Anyone living on Earth between 720 million and 635 million years ago probably would’ve needed a jacket.
Geologists have long suspected that Earth’s temperature dropped dramatically during this time, resulting in a frigid “Snowball Earth.” But they’ve argued quite a bit about just how icy the planet got — specifically, whether thick glacial ice covered the entire globe, all the way down to the equator.
Now, new evidence found at the Tavakaiv, or “Tava,” sandstones in the Rocky Mountains of Colorado supports the notion that Snowball Earth was indeed a global phenomenon.
“This study presents the first physical evidence that Snowball Earth reached the heart of continents at the equator,” Liam Courtney-Davies, lead author of the new study and a postdoctoral researcher in the Department of Geological Sciences at the University of Colorado, Boulder, said in a statement.
Related: Our luscious blue Earth used to be a frozen snowball
Why are the Tava sandstones an important piece of this puzzle? During the Snowball Earth period, Colorado wasn’t at its current northern latitude; rather, it sat at the equator as a landlocked part of the ancient supercontinent Laurentia. Currently, features of the Tava sandstones jut out from the ground at a few locations along Colorado’s Front Range, notably around Pikes Peak. For geologists, these features tell a fascinating story; they began as sands at the surface but were then shoved underground.
“These are classic geological features called injectites that often form below some ice sheets, including in modern-day Antarctica,” Courtney-Davies said.
If ice sheets were indeed responsible for pushing these rocks down into the subsurface, Courtney-Davies and his team wanted to find out exactly when this process was taking place.

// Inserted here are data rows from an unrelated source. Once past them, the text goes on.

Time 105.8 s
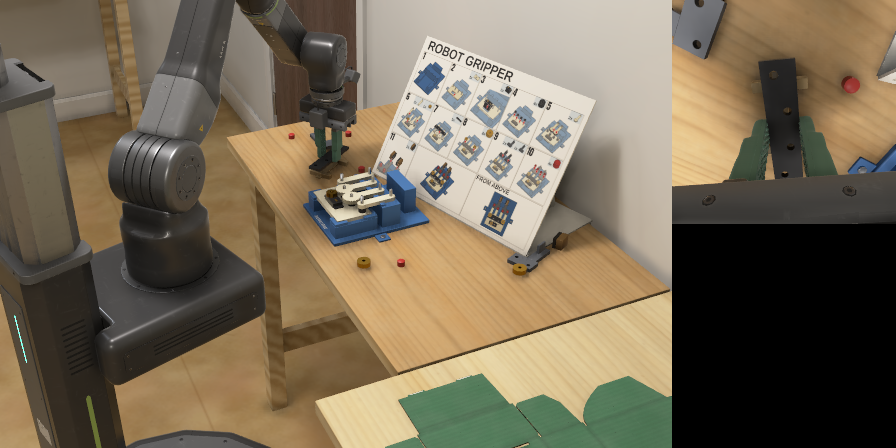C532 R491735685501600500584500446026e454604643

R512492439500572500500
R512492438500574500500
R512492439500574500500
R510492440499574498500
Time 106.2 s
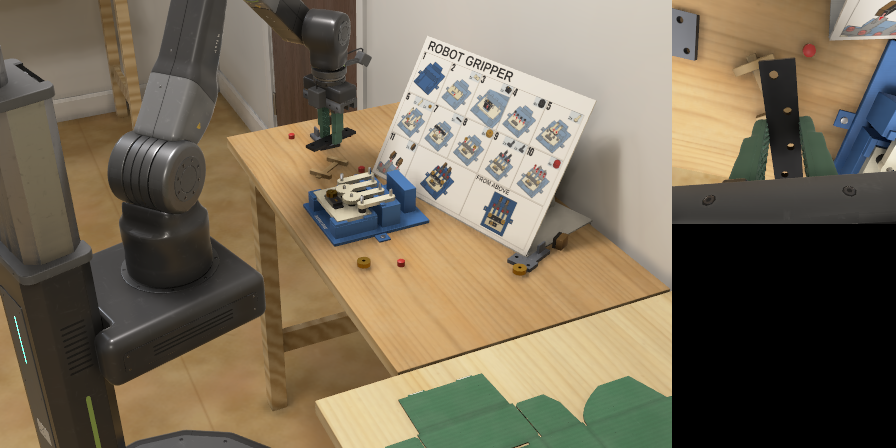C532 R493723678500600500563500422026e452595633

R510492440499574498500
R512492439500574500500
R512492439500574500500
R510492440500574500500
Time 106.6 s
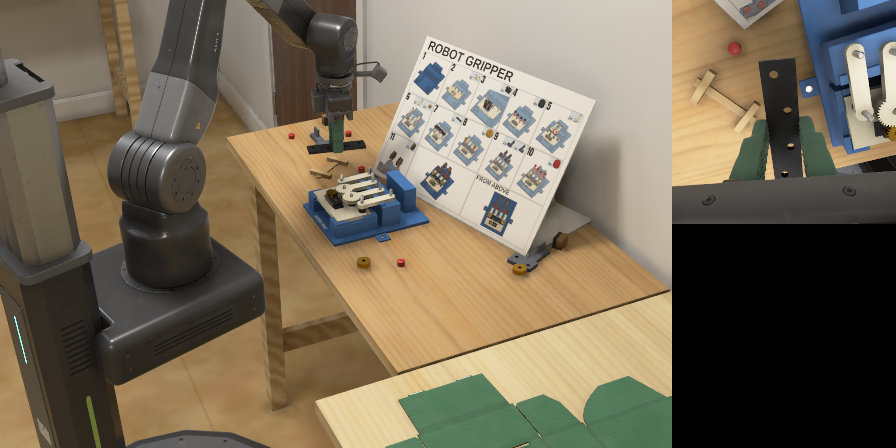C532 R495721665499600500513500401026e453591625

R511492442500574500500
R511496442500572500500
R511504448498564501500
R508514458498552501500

The researchers took advantage of a dating technique called laser ablation mass spectrometry. Mineral samples were collected from the Tava rock, which are rich in iron oxide, and the team then hit them with a laser, releasing small quantities of the radioactive element uranium.
As uranium atoms decay at a known rate, the researchers were able to discern when the rocks were likely buried underground — sometime between 690 and 660 million years ago, which is smack-bang in the middle of Earth’s suspected Snowball phase.

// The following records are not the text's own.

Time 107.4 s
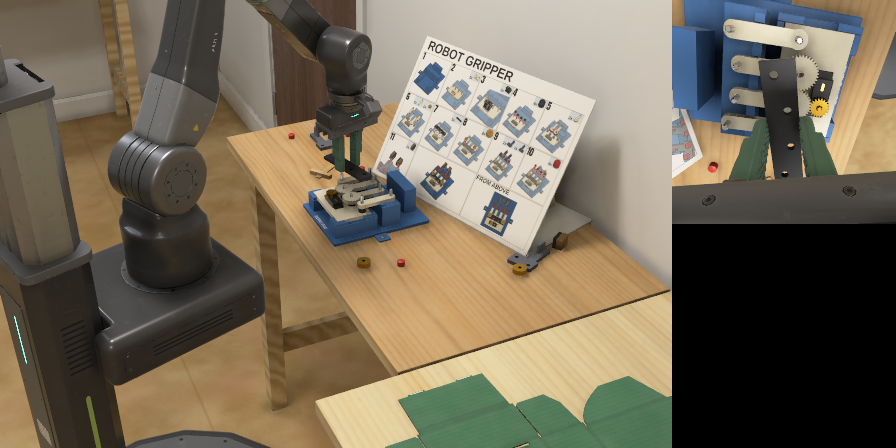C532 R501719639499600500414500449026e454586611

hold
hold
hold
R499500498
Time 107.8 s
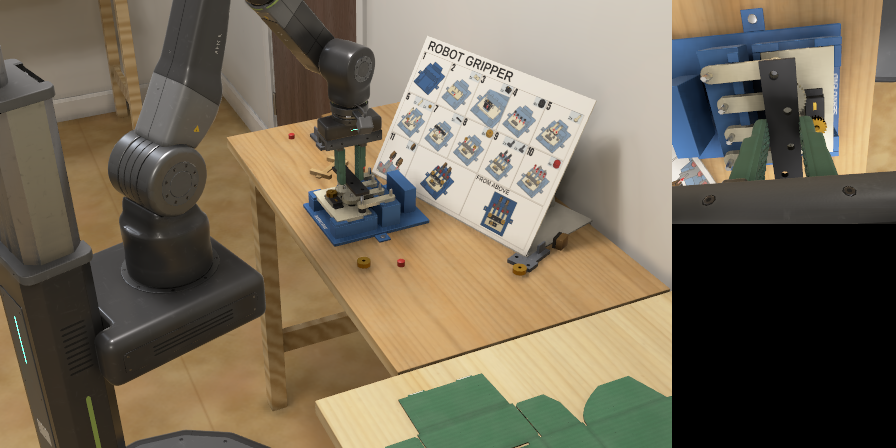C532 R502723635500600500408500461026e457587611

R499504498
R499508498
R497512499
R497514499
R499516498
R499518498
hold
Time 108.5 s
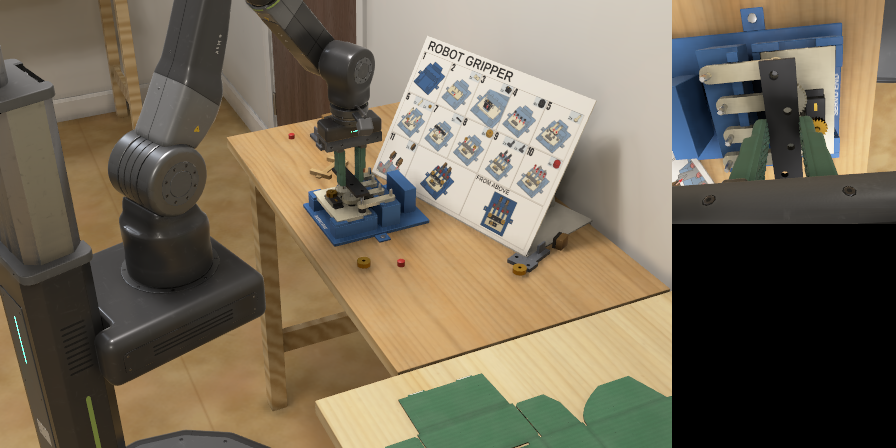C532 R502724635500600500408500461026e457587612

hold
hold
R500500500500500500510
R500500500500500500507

Courtney-Davies also added that knowing more about this period in Earth’s history can help scientists understand the relationship between Earth’s climate and major evolutionary transitions in the history of life. For example, the first multicellular organisms, the ancestors of modern-day animals and plants, are thought to have emerged in the oceans not long after Snowball Earth eventually thawed.
“You have the climate evolving, and you have life evolving with it. All of these things happened during Snowball Earth upheaval,” Courtney-Davies said. “We have to better characterize this entire time period to understand how we and the planet evolved together.”
The study was published online Monday (Nov. 11) in the journal Proceedings of the National Academy of Sciences.